La Caisse n’a pas à gérer le transport en commun, dit Sabia

Le train électrique roulera sur un réseau de 67 kilomètres de Brossard à Sainte-Anne-de-Bellevue, en passant par l’aéroport Trudeau d’ici 2021.
Illustration: CDPQ infra Le train électrique roulera sur un réseau de 67 kilomètres de Brossard à Sainte-Anne-de-Bellevue, en passant par l’aéroport Trudeau d’ici 2021.

La Caisse de dépôt et placement n’a pas à prendre à sa charge le développement du transport en commun de toute l’île de Montréal. Cette tâche revient aux gouvernements et c’est à eux qu’il faut s’adresser, a rappelé mardi le président de l’institution, Michael Sabia.
 

Dans le cadre de l’étude des crédits budgétaires 2016-2017 du ministère des Finances, M. Sabia a répliqué à tous ceux qui critiquent le tracé choisi pour le futur train électrique financé par la Caisse.

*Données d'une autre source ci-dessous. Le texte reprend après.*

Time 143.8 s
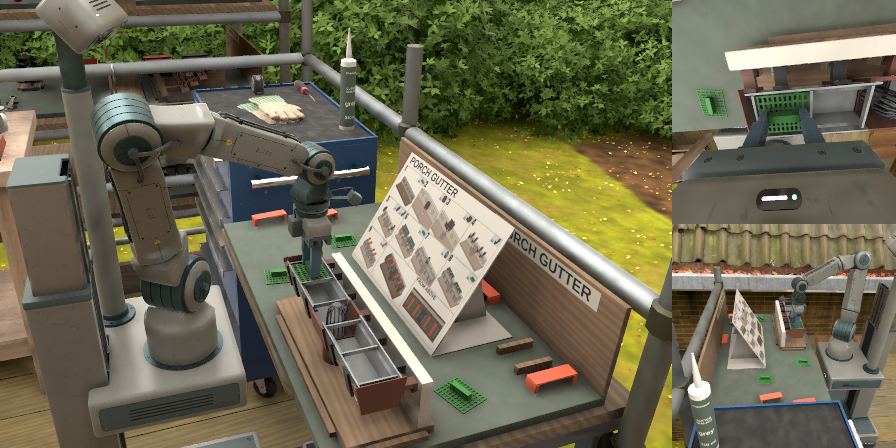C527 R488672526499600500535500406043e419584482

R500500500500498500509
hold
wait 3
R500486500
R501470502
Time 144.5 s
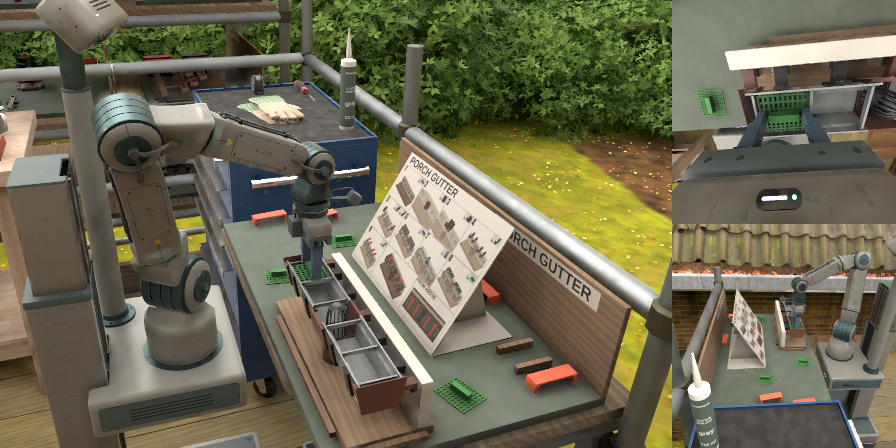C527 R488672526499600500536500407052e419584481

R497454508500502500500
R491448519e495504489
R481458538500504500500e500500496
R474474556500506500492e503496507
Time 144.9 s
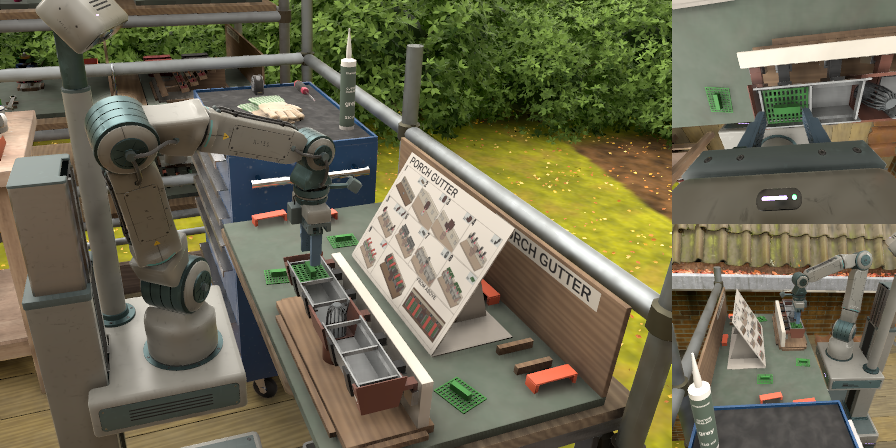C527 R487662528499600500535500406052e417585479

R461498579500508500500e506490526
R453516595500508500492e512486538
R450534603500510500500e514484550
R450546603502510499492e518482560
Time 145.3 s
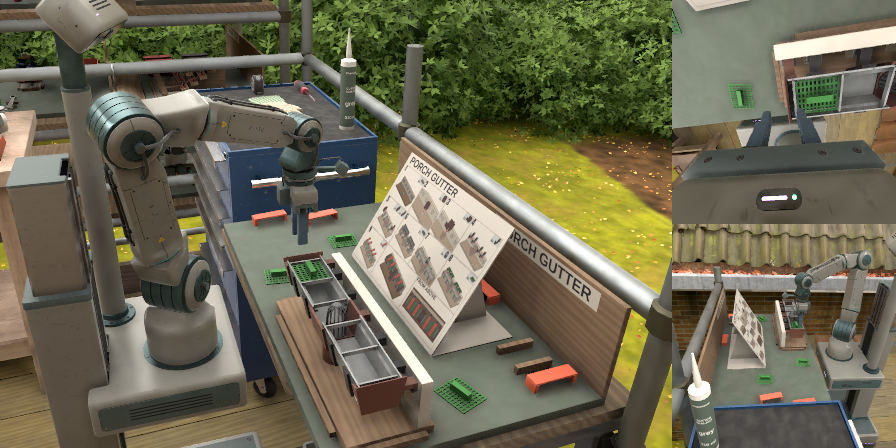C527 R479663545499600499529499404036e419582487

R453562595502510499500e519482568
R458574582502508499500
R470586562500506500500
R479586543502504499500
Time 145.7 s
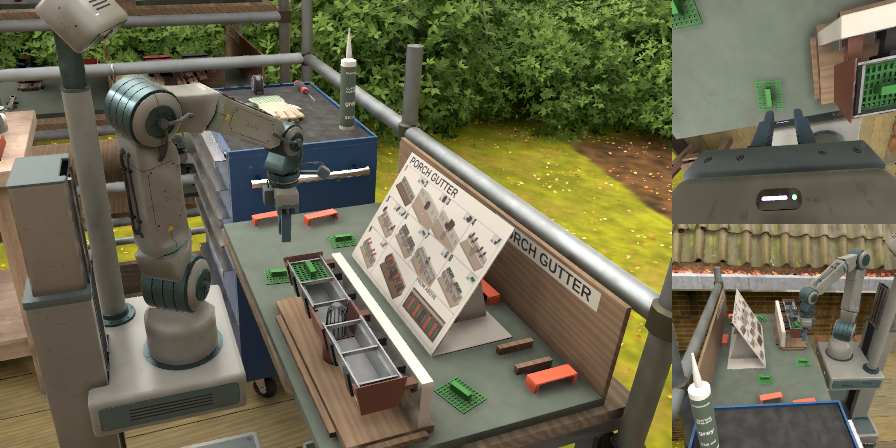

« Nous ne sommes pas responsables de la planification du transport pour l’île de Montréal. Ce n’est pas notre métier, ce n’est pas notre responsabilité », a commenté M. Sabia, rejetant toute critique, lors d’une mêlée de presse, en marge de la rencontre avec les parlementaires.
 

Il n’est pas davantage question de revoir le tracé, a-t-il soutenu.

Le futur train électrique, un projet de 5,5 milliards $ lancé vendredi dernier, couvrira un vaste territoire de 67 km, de la Rive-Sud à la Rive-Nord, de même que l’aéroport Trudeau et l’Ouest de l’île, mais sera absent de toute la moitié est de l’île de Montréal.

Une coalition formée de gens de l’est de la ville, dont le maire de Montréal-Est, Robert Coutu, est en train de voir le jour pour convaincre la Caisse de modifier le tracé. Leur crainte est partagée par les députés péquistes de l’Est de Montréal, qui concluent que leurs citoyens risquent d’être les grands oubliés du mégaprojet.

M. Sabia s’est dit à ce propos « bien conscient » des connexions nécessaires à prévoir entre le futur train électrique et le réseau actuel de transport en commun, qui traverse la moitié est de l’île.

Conserver le Groupe St-Hubert
À propos de la protection des sièges sociaux et du mandat de développement économique dévolu à l’institution qu’il dirige, M. Sabia a indiqué que la Caisse avait fait tout ce qui était en son pouvoir pour conserver en des mains québécoises le Groupe St-Hubert, vendu récemment à Cara.

« Nous avons bien répondu à la demande, selon nous, de M. [Jean-Pierre] Léger [l’ancien propriétaire]. Il est venu nous voir il y a des mois et nous a demandé de faire une offre à 40 ou 45 %, une position importante mais quand même minoritaire », a-t-il dit.

« Nous avons répondu à toutes ses demandes, mais en fin de compte et, ça c’est son droit, il a décidé de vendre la société à la société Cara », a relaté le président de la Caisse.

« Perdre un siège social, ce n’est jamais une bonne nouvelle », a-t-il ajouté, en disant qu’en ce domaine « la meilleure défense, c’est l’attaque ».

2 commentaires
  • Sylvain Auclair - Abonné 26 avril 2016 15 h 42

    Néanmoins...

    Si on veut construire des lignes rapides vers l'est ou vers le nor, ça srait bien que tout soit compatible, non?

  • Nicole D. Sévigny - Abonnée 26 avril 2016 16 h 41

    Est-ce que quelqu'un a dit à M. Sabia

    que les avoirs de la CDPQ sont la propriété de TOUS les Québécois?
    M. Sabia doit se préoccuper de les faire fructifier...ce pourquoi il est payé.

    Deuzio...les projets publics doivent relever du gouvernement ..et non d'instances
    paragouvernementales.

    Déjà que l'on n'a pas consulté les Québécois sur le 1,5 milliards $ à Bombardier.

    Et que si les Québécois décident que le projet devra aller aussi à l'Est...et bien, il ira à l'est.